Psychologist Ishita Pateria says, “Not just the child, but even the parents can be scared of abandonment and rejection”. The pressure of “completing” a family is even more keenly felt among women because the narrative around motherhood is still skewed.
The glorification of pregnancy and labour pain are still considered as the essential rites of passage into motherhood. Gayatri Abraham, Founder of Padme, a resource centre for adoption, shares, “Motherhood should not be labelled. We should not be using terms like ‘birth mothers’ or ‘adoptive mothers’. Language matters. Motherhood is motherhood.”
Indeed, our language around motherhood is far from being inclusive. In language and in policy, we have been unable to breakdown this unfair barrier. The Maternity Bill has, in recent times, been one of the most important documents recognising the toils of motherhood — addressing challenges such as mothers’ health, workplace struggles and more. Here too, an unfair distinction is made between “biological mothers” who are entitled to receive up to 26 weeks leave, while “adoptive mothers” receive only upto 12 weeks if a child below 3 months of age is adopted.
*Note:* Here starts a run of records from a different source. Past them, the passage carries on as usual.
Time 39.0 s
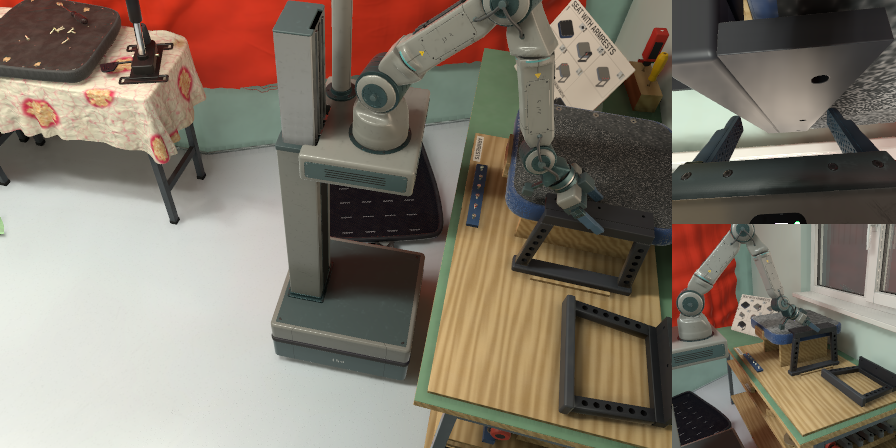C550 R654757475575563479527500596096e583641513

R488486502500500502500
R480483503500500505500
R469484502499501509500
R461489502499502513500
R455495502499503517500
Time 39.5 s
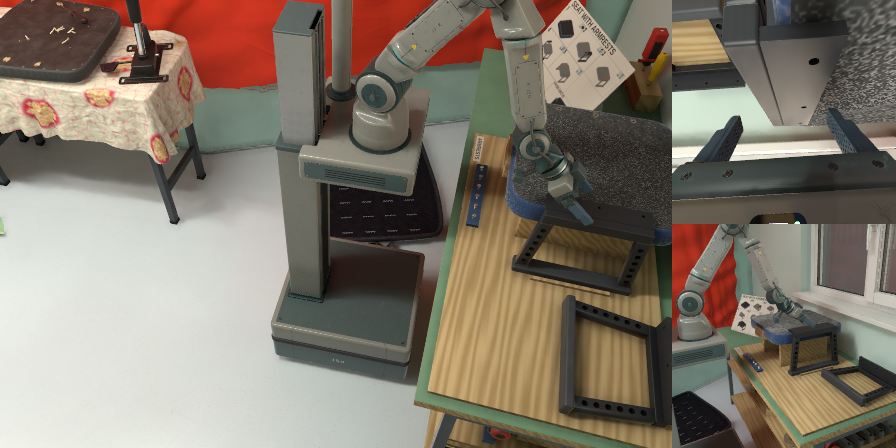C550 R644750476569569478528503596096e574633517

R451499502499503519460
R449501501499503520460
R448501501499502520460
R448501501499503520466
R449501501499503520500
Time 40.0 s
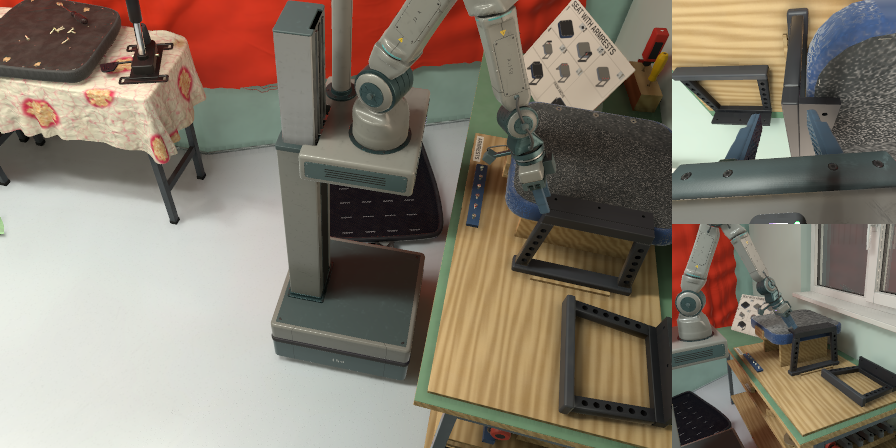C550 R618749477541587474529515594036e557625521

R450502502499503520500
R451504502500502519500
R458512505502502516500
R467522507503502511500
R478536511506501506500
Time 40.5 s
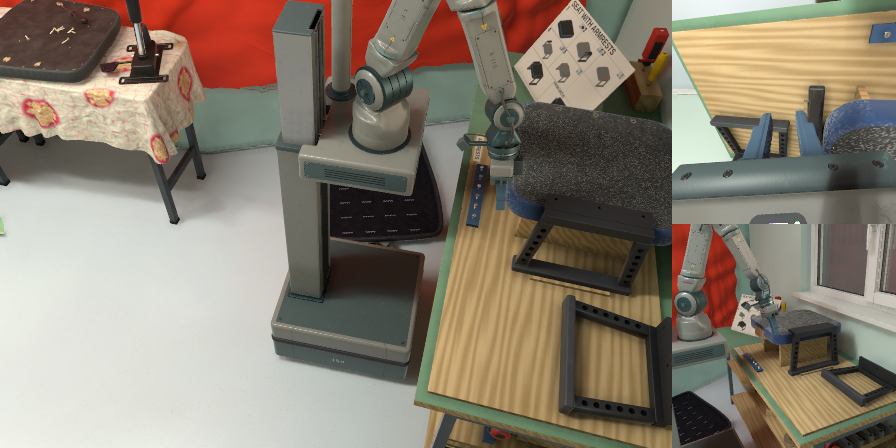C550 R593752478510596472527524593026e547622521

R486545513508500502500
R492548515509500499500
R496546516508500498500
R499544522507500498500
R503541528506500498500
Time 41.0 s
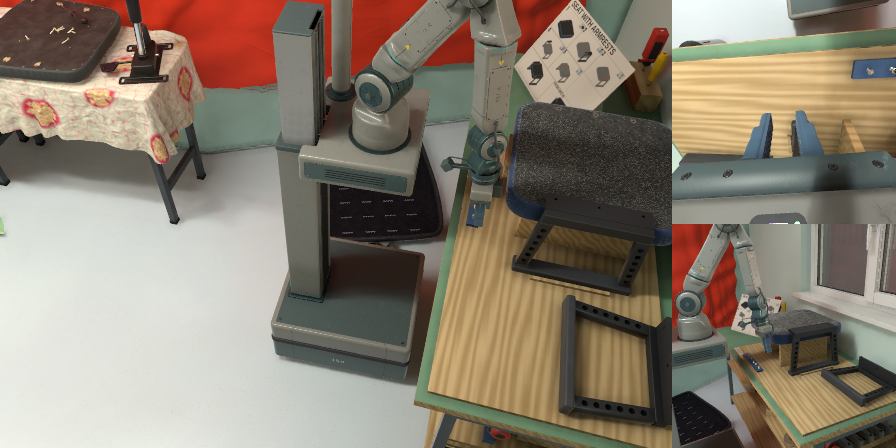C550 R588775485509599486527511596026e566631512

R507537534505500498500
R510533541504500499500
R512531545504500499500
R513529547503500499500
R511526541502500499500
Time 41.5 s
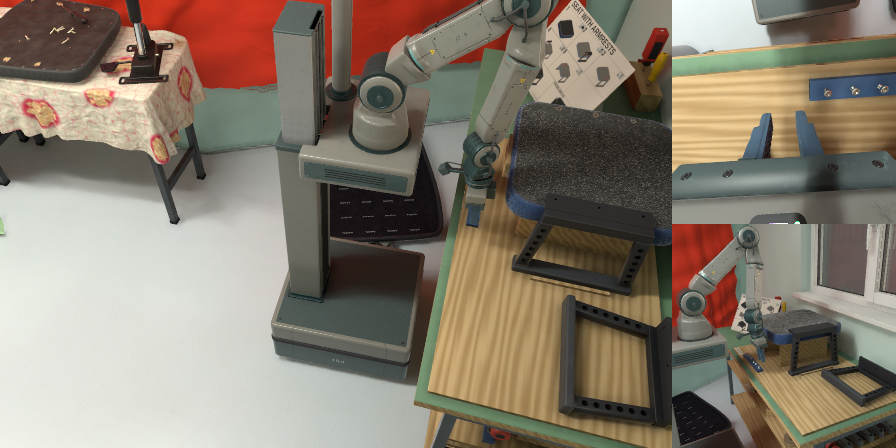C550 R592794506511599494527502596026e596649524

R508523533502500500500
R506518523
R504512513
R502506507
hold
Needless to say, this is far from adequate for parents to bond with the baby, or eke out time for rest and recovery.
Gupta shares, “Pregnant women are inundated with advice on how to take care of themselves and the baby. But after adoption there is much less help. In fact, no one understands the unique challenges of the situation.”
Undoubtedly this takes a huge toll on mothers’ mental health, especially because adoptive mothers face enormous perception challenges. The arrival of the baby in the family can be a confusing time for mothers because the challenges of integration are at odds with what is culturally expected of mothers– to feel and express unfettered joy of motherhood.
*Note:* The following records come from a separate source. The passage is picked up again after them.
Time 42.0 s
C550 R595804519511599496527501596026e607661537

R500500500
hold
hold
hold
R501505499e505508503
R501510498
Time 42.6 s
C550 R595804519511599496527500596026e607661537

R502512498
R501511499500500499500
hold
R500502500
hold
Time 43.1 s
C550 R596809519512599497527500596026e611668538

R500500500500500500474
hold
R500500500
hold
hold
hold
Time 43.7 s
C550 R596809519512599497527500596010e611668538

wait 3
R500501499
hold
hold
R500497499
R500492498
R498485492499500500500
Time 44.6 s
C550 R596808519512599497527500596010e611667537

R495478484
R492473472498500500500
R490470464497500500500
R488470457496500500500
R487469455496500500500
In reality, however, attachment challenges are considerably high, compounded by the stress of parenting, which can trigger feelings of guilt and shame in mothers. According to Mayo Clinic, the hormonal aspect of postpartum depression is just one of the factors, which also includes sleep deprivation, lifestyle and environment. At some point we have to reflect how external judgements and prescriptions are internalised, taking a toll on women’s mental health.
So how can parents and women prepare for this phase of life?
Abraham says, “Eventually it does not matter how you arrive at the adoption route, but it is important to close the previous chapters and give yourself the healing period to replenish yourself emotionally, mentally, physically. You have to prepare yourself emotionally for the cultural differences with your child and be cognisant of the child’s needs once she comes into the family. Acquaint yourself with good paediatricians, parent-support groups and therapists. When in doubt, reach out to an expert.”
Pateria highlights the need to accept the child even before you get her. She also says, “It is important to bring each stakeholder in the family on the same page, identifying areas where you need help and understanding what’s affecting you. Support systems need to be created beforehand and it is important to recognise that it will be an emotionally overwhelming experience.”
For Chakrabarty, the most important thing to remember, especially for the mothers, is to always keep an eye on their own health so that they can invest properly in the child. She also recommends rigorous couple’s counselling. In dealing with judgements from people around you, Gupta says, “Love makes a family, not biology.”
The time has come to view motherhood as more than just characterised by the pain and worry that never quits. And it is definitely time to stop glorifying that pain, and to create systems to reduce it instead.
Views expressed are personal. The Health Collective cannot substitute for expert advice from a trained professional.